Rollout: who gets DBSC and what controls exist

DBSC moved from beta to general availability and is "rolling out to all users," according to Google. The rollout covers Google Workspace customers, Workspace Individual subscribers, and users with personal Google accounts. Google said the feature will be enabled by default for all Google Workspace customers when it rolls out and that administrators cannot disable it.

Mitigating known abuse techniques

The release directly addresses techniques and claims that have been used to abuse Google authentication. Threat actors previously abused an undocumented Google OAuth "MultiLogin" API endpoint to generate new authentication cookies after stolen ones expired. Information-stealing malware operations named Lumma and Rhadamanthys also claimed they could restore expired Google authentication cookies stolen in attacks to gain access to infected users' Google accounts.

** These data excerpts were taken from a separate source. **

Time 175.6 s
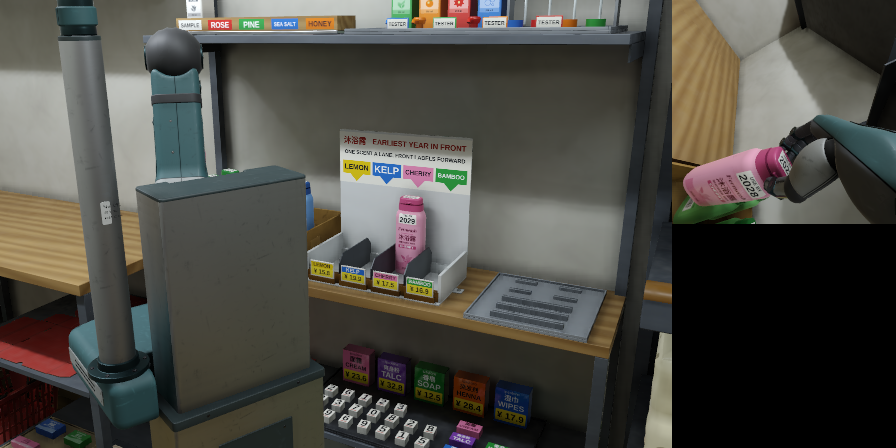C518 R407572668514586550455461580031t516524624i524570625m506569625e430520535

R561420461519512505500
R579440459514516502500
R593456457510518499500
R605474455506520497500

Google's position is that DBSC should effectively block malicious actors from abusing such stolen cookies because the attackers will lack the device-bound cryptographic keys required to use them. Prior guidance from Google recommended removing malware from infected devices and enabling Chrome's Enhanced Safe Browsing mode to defend against phishing and malware; DBSC is presented as an additional defensive layer that operates after login to reduce the risk of session reuse.

What this means for technologists, Workspace administrators, end users, and adversaries

  • Technologists and security teams: DBSC introduces a new, hardware-rooted control that shifts some session protection responsibilities to client devices' security chips. Teams will need to account for device-bound keys when designing incident response and session-revocation workflows.
  • Google Workspace administrators: The feature will be enabled by default and cannot be disabled, which changes administrative control over session security settings; administrators should prepare for the operational impact of enforced device-bound sessions on their user population.
  • End users: For users of Chrome and Google accounts, DBSC aims to reduce the practical value of stolen session cookies even if malware is present on their device. Users previously advised to remove malware and to enable Enhanced Safe Browsing now have an additional, automatic protection layer rolling out to their accounts.
  • Adversaries and malware operators: Techniques that rely on reusing or restoring expired authentication cookies — including exploitation of undocumented endpoints or claims by malware families such as Lumma and Rhadamanthys — face a new technical barrier because attackers cannot access the device-generated cryptographic keys required to make exfiltrated cookies usable on a different device.

Google first announced DBSC in 2024 and made it available in beta since April before the current rollout to all users. The company positions DBSC as a structural change to how web sessions are protected: by binding session state to hardware rather than relying solely on detection and revocation after compromise.

Whether DBSC will materially reduce account takeovers will depend on adoption, device support for hardware keys, and how attackers adapt to the loss of cookie reuse as a reliable technique. For now, Google has moved the feature from concept to default behaviour for Workspace customers and extended it to individual and personal accounts — a clear, measurable change in the platform's session-security posture.